Zahlreiche KVen schlagen Alarm: Wegen Beanstandungen des Bundesversicherungsamts (BVA) drohen die Honorarverträge 2020 ihre Gültigkeit zu verlieren. Im Fokus stehen sämtliche förderungswürdige Leistungen: Pflegeheimbesuche, onkologische Versorgung, Drogensubstitution. Das könnte vor allem Hausärzte treffen.

Vollbremsung? Das BVA blockiert offenbar die regionalen Honorarvereinbarungen.

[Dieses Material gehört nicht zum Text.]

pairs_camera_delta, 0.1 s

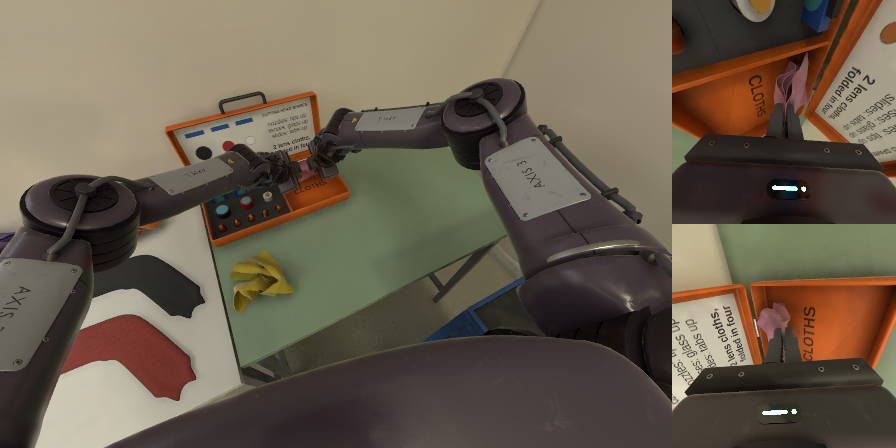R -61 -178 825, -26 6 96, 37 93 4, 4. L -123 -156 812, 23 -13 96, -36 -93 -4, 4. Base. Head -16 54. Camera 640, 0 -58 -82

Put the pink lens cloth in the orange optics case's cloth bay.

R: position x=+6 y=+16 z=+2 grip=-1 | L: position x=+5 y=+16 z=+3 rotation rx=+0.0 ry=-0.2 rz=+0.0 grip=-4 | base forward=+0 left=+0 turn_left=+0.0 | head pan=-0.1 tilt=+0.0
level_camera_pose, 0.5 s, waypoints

Berlin. Die Kassenärztliche Bundesvereinigung (KBV) will sich dafür starkmachen, das Bundesversicherungsamt (BVA) in seine Schranken zu weisen. Das kündigte KBV-Chef Dr. Andreas Gassen in der Vertreterversammlung am Freitag (6. Dezember) an. Dem BVA sollten „im Rahmen eines normenerläuternden Gesprächs“ durch das Bundesgesundheitsministerium einmal die Grenzen der Rechtsaufsicht aufgezeigt werden, „damit nicht alle im Sinne der Versorgung mit den Krankenkassen vor Ort geeinten Regelungen abgebügelt werden“. Das BVA könne und dürfe keine allgemeine Versorgungsbehörde werden, so Gassen. Im Kern geht es um die sogenannten “förderungswürdigen Leistungen”, mit denen gerade hausärztliche Leistungen besonders unterstützt werden. Hausärzte wären also in besonderem Maße betroffen.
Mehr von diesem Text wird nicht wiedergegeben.